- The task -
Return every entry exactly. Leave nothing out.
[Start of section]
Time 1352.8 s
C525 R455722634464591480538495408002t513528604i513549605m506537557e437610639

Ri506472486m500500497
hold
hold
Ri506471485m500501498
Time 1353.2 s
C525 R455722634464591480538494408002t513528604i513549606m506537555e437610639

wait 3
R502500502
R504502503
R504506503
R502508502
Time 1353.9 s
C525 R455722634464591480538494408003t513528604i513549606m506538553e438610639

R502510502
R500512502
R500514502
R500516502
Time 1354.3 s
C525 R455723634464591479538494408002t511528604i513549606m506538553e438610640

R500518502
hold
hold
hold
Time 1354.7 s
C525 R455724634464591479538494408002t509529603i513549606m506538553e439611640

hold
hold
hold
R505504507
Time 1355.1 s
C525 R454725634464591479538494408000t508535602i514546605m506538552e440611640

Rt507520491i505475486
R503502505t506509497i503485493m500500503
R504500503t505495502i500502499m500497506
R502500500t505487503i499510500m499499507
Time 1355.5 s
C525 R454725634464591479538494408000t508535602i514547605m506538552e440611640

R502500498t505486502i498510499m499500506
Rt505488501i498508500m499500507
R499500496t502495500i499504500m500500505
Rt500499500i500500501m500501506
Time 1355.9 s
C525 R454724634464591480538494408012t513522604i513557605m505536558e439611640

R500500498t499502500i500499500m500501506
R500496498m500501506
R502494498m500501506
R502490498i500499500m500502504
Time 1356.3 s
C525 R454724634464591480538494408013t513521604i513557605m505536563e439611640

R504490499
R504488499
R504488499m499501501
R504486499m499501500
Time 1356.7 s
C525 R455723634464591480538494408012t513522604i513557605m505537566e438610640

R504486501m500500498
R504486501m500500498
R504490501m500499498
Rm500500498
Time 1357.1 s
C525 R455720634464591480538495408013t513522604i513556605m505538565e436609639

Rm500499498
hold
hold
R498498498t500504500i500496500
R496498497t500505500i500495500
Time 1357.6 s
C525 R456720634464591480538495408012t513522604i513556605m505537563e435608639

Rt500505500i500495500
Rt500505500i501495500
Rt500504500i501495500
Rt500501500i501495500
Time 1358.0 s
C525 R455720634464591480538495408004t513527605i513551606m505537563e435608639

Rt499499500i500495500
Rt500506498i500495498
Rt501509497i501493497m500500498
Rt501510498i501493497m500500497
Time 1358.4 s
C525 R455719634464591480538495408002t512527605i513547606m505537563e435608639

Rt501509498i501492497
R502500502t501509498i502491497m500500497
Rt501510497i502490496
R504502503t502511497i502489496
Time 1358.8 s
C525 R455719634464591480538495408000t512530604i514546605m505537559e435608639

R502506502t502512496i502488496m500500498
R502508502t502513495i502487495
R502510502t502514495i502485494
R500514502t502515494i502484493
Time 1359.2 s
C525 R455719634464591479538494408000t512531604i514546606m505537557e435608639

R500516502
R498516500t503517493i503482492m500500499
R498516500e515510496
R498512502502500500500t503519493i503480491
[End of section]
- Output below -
Time 1352.8 s
C525 R455722634464591480538495408002t513528604i513549605m506537557e437610639

Ri506472486m500500497
hold
hold
Ri506471485m500501498
Time 1353.2 s
C525 R455722634464591480538494408002t513528604i513549606m506537555e437610639

wait 3
R502500502
R504502503
R504506503
R502508502
Time 1353.9 s
C525 R455722634464591480538494408003t513528604i513549606m506538553e438610639

R502510502
R500512502
R500514502
R500516502
Time 1354.3 s
C525 R455723634464591479538494408002t511528604i513549606m506538553e438610640

R500518502
hold
hold
hold
Time 1354.7 s
C525 R455724634464591479538494408002t509529603i513549606m506538553e439611640

hold
hold
hold
R505504507
Time 1355.1 s
C525 R454725634464591479538494408000t508535602i514546605m506538552e440611640

Rt507520491i505475486
R503502505t506509497i503485493m500500503
R504500503t505495502i500502499m500497506
R502500500t505487503i499510500m499499507
Time 1355.5 s
C525 R454725634464591479538494408000t508535602i514547605m506538552e440611640

R502500498t505486502i498510499m499500506
Rt505488501i498508500m499500507
R499500496t502495500i499504500m500500505
Rt500499500i500500501m500501506
Time 1355.9 s
C525 R454724634464591480538494408012t513522604i513557605m505536558e439611640

R500500498t499502500i500499500m500501506
R500496498m500501506
R502494498m500501506
R502490498i500499500m500502504
Time 1356.3 s
C525 R454724634464591480538494408013t513521604i513557605m505536563e439611640

R504490499
R504488499
R504488499m499501501
R504486499m499501500
Time 1356.7 s
C525 R455723634464591480538494408012t513522604i513557605m505537566e438610640

R504486501m500500498
R504486501m500500498
R504490501m500499498
Rm500500498
Time 1357.1 s
C525 R455720634464591480538495408013t513522604i513556605m505538565e436609639

Rm500499498
hold
hold
R498498498t500504500i500496500
R496498497t500505500i500495500
Time 1357.6 s
C525 R456720634464591480538495408012t513522604i513556605m505537563e435608639

Rt500505500i500495500
Rt500505500i501495500
Rt500504500i501495500
Rt500501500i501495500
Time 1358.0 s
C525 R455720634464591480538495408004t513527605i513551606m505537563e435608639

Rt499499500i500495500
Rt500506498i500495498
Rt501509497i501493497m500500498
Rt501510498i501493497m500500497
Time 1358.4 s
C525 R455719634464591480538495408002t512527605i513547606m505537563e435608639

Rt501509498i501492497
R502500502t501509498i502491497m500500497
Rt501510497i502490496
R504502503t502511497i502489496
Time 1358.8 s
C525 R455719634464591480538495408000t512530604i514546605m505537559e435608639

R502506502t502512496i502488496m500500498
R502508502t502513495i502487495
R502510502t502514495i502485494
R500514502t502515494i502484493
Time 1359.2 s
C525 R455719634464591479538494408000t512531604i514546606m505537557e435608639

R500516502
R498516500t503517493i503482492m500500499
R498516500e515510496
R498512502502500500500t503519493i503480491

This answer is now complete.